Let’s Get to Work!

Roll Up Your Sleeves and Let’s Get to Work!
by Jennifer Schlick

In 2013-2014, almost 9,000 people came to the Nature Center to attend a program or event. Another 1400+ came because of a rental. Our guestbook was signed by almost 3,400 people. We don’t know how many people came to walk or ski the trails without stopping inside to sign the guestbook. And 240 people visited the Nature Center specifically to volunteer. Some of these people may have come for one 3 hour shift. Others show up every Tuesday and Thursday, if they are able. Some like to volunteer only in spring. Others prefer the fall. Some like to be outside, others indoors. All told, these 240 people reported over 11,500 hours of labor.

2014-2014 Volunteer vs Staff Pie Chart

In 2014-2014, volunteers put in nearly as many hours as paid staff at the Nature Center!

Volunteers are needed throughout the year, but once a year, we hold a very special Volunteer Day. On Volunteer Day, it’s hard to tell staff from volunteers. Everyone rolls up their sleeves and gets to work on projects large and small. Because we work rain or shine, we get wet one way or another – from precipitation or perspiration! And after all the hard work, we sit down to lunch, relaxation, and team reports.

We try to pick a Saturday that is close to Earth Day. This year, the Nature Center’s Volunteer Day will fall on Saturday, April 18, 2015. We’ll gather at 8:30 for registration and team assignments.

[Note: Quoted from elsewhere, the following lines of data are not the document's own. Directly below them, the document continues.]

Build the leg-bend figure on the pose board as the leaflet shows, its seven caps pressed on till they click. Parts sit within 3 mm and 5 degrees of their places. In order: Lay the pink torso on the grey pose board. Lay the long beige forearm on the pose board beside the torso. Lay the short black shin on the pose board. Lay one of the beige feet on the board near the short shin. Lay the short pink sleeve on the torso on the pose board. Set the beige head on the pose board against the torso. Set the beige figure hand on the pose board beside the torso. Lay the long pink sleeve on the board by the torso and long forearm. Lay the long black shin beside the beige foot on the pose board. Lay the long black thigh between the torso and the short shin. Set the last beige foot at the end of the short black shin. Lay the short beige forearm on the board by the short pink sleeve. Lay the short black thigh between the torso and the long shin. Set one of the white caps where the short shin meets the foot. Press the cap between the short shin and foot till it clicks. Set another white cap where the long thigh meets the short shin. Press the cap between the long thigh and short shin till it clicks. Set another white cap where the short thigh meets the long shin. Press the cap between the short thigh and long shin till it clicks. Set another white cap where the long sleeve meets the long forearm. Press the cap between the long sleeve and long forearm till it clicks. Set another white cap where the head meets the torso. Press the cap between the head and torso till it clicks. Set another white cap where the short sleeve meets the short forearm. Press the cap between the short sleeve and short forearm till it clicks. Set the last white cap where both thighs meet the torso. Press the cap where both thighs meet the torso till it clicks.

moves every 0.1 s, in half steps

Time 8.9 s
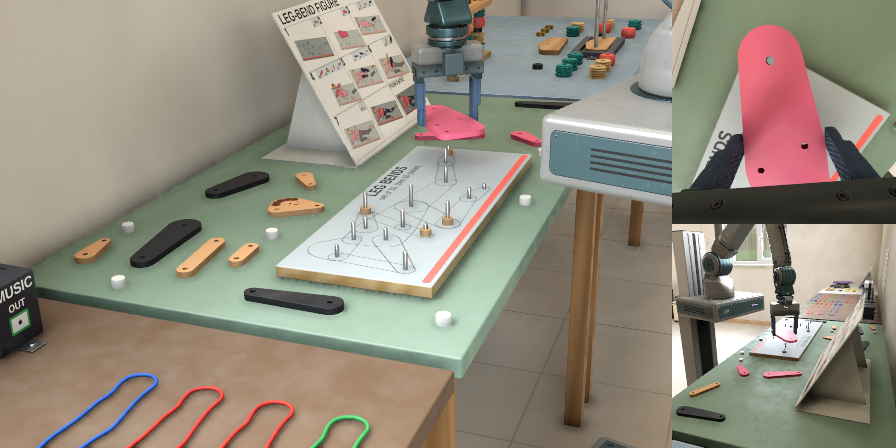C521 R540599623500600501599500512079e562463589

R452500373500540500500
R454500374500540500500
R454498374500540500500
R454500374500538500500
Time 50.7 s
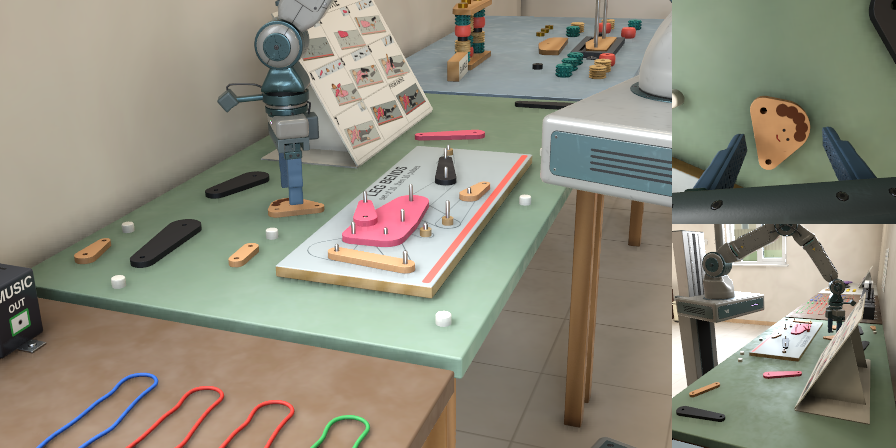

Volunteer Day April 19, 2014

Volunteers get fed, and they get a small present on Volunteer Day. Last year it was a bandanna. What will it be this year? (Both prizes and food are courtesy of the Lakewood Cummins Engine Plant.)

If you enjoy the smell of garlic, you might pick the Garlic Mustard Team. Garlic Mustard is a non-native invasive weed that is edible, but also detrimental to our native plants. It spreads rapidly, grabbing up the nutrients, and leaving behind chemicals that our native plants can’t tolerate. Members of this team are welcome to take their harvest home, search the internet for a recipe, and gobble it up.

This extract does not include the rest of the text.